- Somalia
- Date: 23 January 1992
- Meeting no.: 3,039
- Code: S/RES/733 (Document)
- Subject: Somalia
- Voting summary: 15 voted for; None voted against; None abstained;
- Result: Adopted

Security Council composition
- Permanent members: China; France; Russia; United Kingdom; United States;
- Non-permanent members: Austria; Belgium; Cape Verde; Ecuador; Hungary; India; Japan; Morocco; Venezuela; Zimbabwe;

= United Nations Security Council Resolution 733 =

United Nations Security Council resolution 733, adopted unanimously on 23 January 1992, after expressing its alarm at the situation in Somalia regarding the heavy loss of life, destruction to property and threat to regional stability, the council, acting under Chapter VII of the United Nations Charter, decided to place a "general and complete" arms embargo on the country for the purposes of establishing peace and stability. The situation was brought to the attention of the security council by the Somali government.

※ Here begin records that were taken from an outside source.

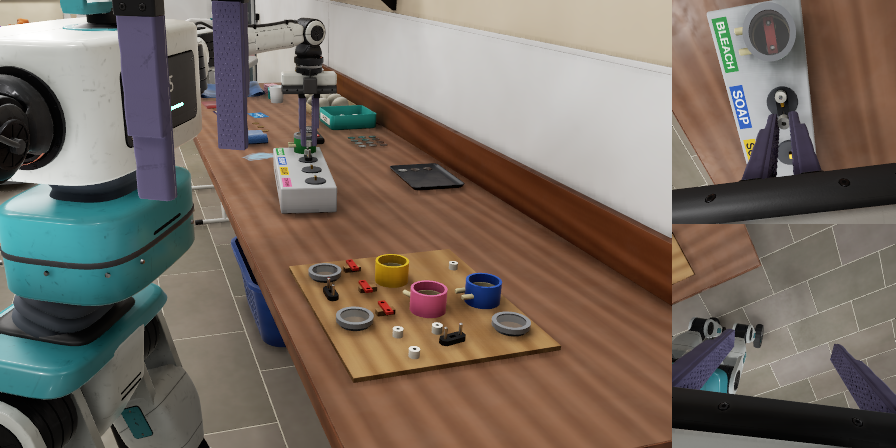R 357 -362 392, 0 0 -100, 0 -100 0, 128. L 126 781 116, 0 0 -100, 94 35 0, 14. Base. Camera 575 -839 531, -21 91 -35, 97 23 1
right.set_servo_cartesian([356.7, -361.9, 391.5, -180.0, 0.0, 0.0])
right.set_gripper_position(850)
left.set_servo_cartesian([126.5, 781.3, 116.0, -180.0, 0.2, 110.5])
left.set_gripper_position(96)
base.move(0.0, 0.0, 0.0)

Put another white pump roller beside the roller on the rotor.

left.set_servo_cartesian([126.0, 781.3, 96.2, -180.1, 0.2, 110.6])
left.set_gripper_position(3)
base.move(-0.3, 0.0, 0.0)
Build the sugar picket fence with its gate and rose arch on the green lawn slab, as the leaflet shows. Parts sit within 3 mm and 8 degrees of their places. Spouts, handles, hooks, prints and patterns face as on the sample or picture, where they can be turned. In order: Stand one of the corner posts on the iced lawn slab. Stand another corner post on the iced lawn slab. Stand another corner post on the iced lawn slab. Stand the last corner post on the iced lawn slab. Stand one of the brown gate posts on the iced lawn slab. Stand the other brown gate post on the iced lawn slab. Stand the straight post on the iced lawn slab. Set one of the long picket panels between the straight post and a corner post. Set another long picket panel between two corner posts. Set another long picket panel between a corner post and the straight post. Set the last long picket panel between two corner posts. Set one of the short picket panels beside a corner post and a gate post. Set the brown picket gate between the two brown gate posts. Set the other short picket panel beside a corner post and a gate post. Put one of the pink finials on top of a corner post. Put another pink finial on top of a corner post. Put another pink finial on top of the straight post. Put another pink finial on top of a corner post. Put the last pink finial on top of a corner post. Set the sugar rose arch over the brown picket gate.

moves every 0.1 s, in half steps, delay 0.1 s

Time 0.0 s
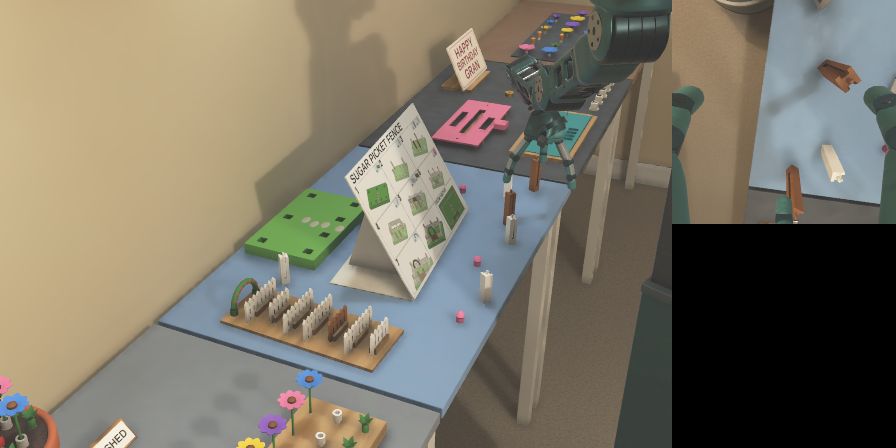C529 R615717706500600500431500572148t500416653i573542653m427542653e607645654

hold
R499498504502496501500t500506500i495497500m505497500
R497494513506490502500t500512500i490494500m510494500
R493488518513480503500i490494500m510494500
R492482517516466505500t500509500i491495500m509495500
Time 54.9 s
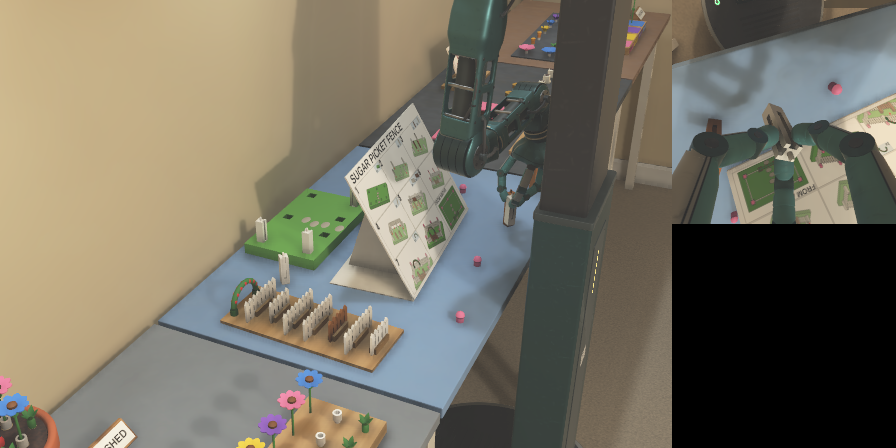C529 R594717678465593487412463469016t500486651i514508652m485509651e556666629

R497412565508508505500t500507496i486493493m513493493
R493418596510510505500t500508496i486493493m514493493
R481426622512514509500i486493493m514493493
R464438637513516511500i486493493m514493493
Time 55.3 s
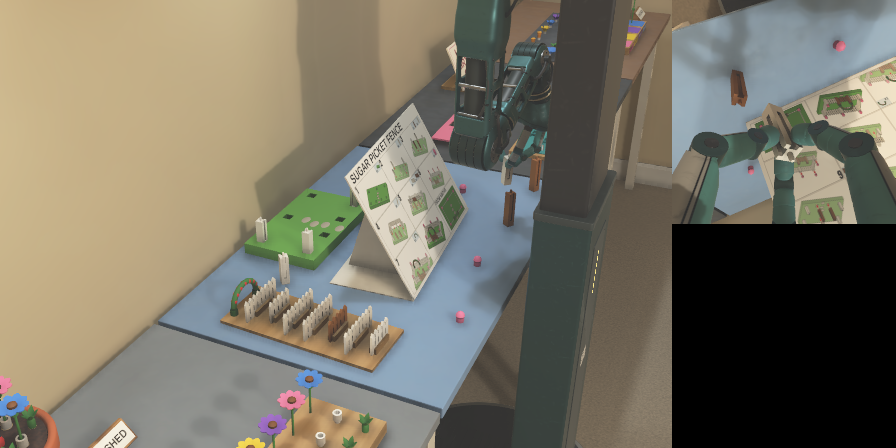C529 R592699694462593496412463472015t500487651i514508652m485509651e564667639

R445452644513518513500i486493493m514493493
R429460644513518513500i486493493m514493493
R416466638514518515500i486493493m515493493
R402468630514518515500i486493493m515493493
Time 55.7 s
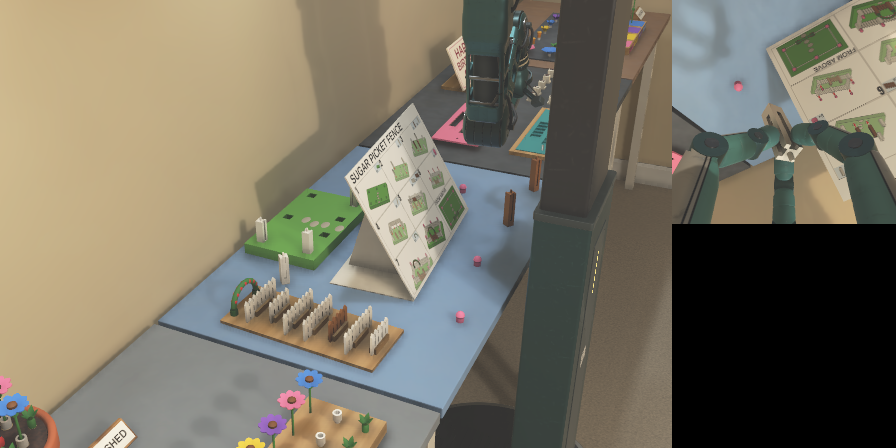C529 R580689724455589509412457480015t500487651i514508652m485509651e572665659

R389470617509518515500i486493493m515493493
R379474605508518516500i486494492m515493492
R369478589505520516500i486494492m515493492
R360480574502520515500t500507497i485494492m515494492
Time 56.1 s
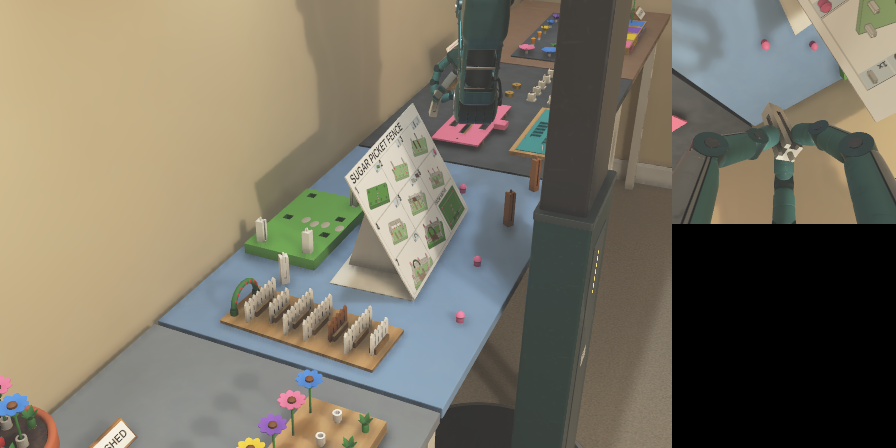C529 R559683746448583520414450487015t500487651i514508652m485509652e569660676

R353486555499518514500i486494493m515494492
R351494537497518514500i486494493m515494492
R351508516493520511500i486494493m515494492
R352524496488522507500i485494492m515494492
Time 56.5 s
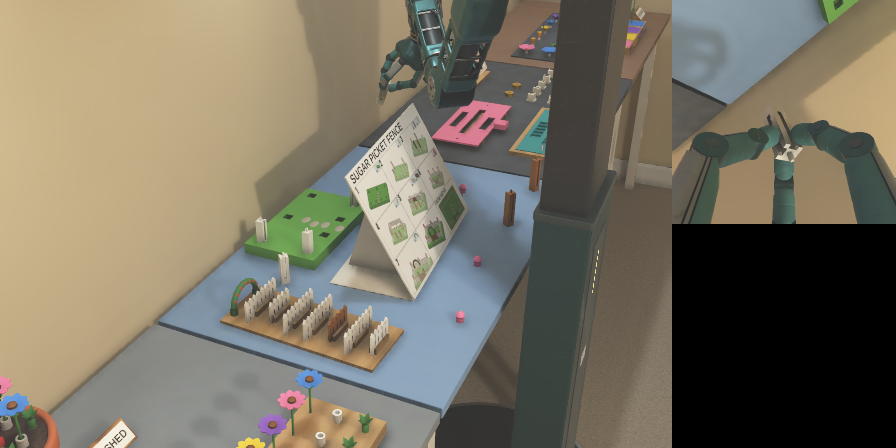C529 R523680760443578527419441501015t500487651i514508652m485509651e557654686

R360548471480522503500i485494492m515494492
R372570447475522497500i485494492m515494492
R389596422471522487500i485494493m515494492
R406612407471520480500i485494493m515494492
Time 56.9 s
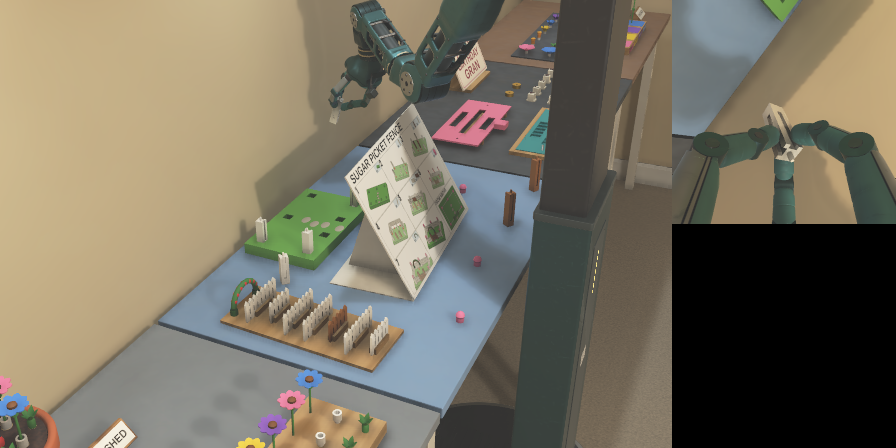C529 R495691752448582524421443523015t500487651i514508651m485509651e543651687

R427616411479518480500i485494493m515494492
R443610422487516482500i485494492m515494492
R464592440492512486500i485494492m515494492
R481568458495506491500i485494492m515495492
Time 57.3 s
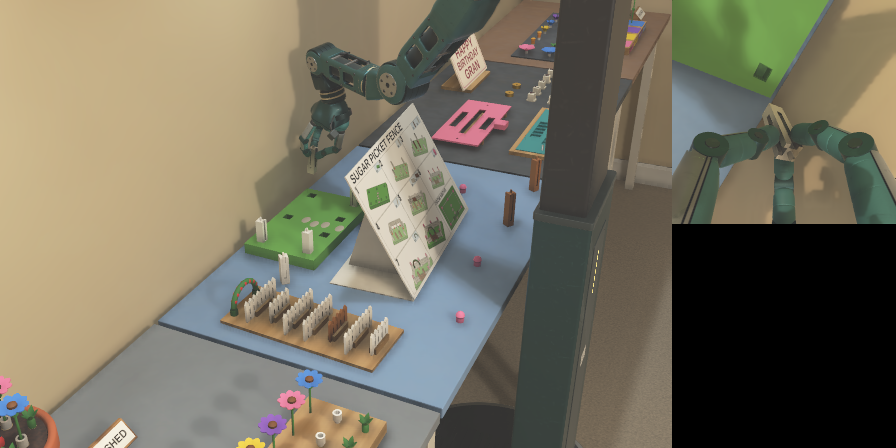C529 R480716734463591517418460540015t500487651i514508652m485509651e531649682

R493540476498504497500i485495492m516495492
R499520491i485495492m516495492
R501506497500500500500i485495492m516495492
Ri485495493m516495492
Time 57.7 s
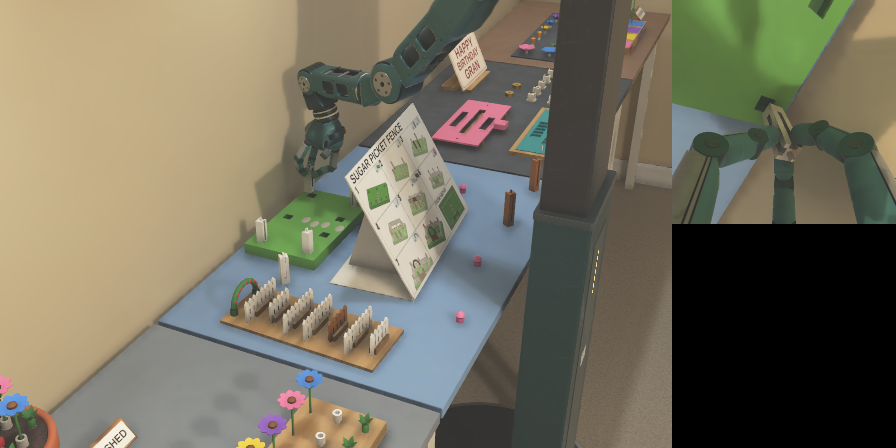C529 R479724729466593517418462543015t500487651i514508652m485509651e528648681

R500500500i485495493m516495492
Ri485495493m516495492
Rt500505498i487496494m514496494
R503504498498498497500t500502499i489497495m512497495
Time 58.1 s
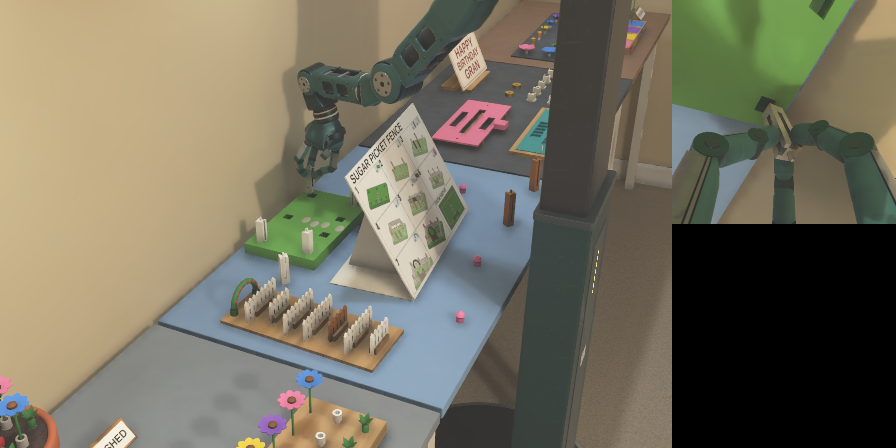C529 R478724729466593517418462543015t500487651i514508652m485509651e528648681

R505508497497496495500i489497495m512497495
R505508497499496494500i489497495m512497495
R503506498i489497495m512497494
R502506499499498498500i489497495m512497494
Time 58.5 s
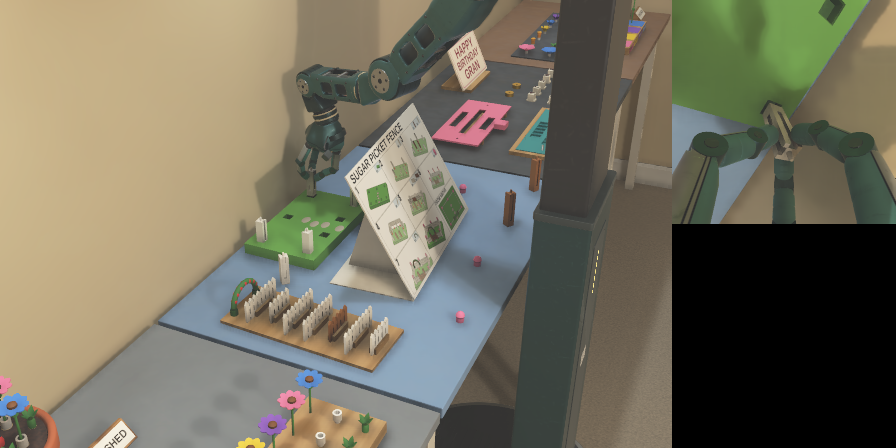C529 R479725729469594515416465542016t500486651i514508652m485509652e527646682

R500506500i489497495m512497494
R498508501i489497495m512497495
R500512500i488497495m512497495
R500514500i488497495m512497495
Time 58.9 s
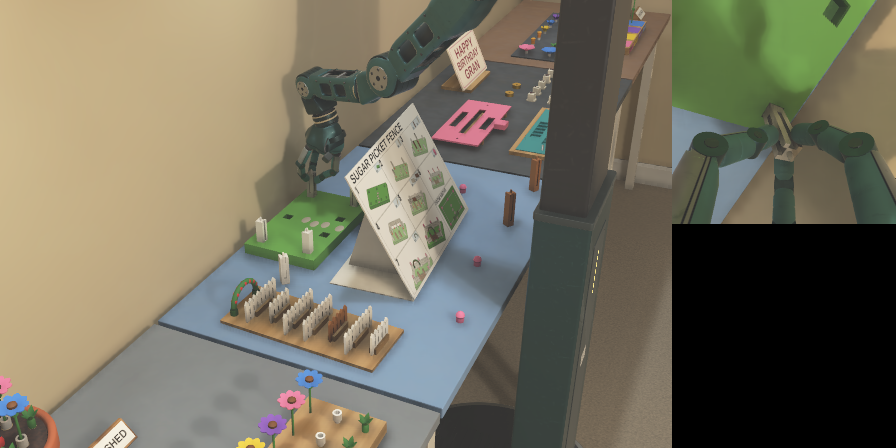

The council called upon then Secretary-General Boutros Boutros-Ghali to immediately undertake actions to increase humanitarian assistance by the United Nations and other international organisations to the affected population in Somalia. It also requested him, along with the Secretaries-General of the Organisation of African Unity and Arab League to contact all the factions involved in order to end hostilities and permit the delivery of aid.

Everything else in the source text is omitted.